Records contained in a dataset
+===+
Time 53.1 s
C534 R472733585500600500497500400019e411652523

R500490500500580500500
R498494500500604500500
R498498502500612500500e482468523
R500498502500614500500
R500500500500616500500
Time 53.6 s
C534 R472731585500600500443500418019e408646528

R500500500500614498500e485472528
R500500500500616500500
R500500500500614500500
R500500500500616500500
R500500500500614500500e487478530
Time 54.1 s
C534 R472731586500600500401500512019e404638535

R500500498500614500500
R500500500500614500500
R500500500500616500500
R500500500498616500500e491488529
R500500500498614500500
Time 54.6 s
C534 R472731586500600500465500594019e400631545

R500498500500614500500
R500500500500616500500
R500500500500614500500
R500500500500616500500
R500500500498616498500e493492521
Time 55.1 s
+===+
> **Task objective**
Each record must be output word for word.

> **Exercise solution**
Time 53.1 s
C534 R472733585500600500497500400019e411652523

R500490500500580500500
R498494500500604500500
R498498502500612500500e482468523
R500498502500614500500
R500500500500616500500
Time 53.6 s
C534 R472731585500600500443500418019e408646528

R500500500500614498500e485472528
R500500500500616500500
R500500500500614500500
R500500500500616500500
R500500500500614500500e487478530
Time 54.1 s
C534 R472731586500600500401500512019e404638535

R500500498500614500500
R500500500500614500500
R500500500500616500500
R500500500498616500500e491488529
R500500500498614500500
Time 54.6 s
C534 R472731586500600500465500594019e400631545

R500498500500614500500
R500500500500616500500
R500500500500614500500
R500500500500616500500
R500500500498616498500e493492521
Time 55.1 s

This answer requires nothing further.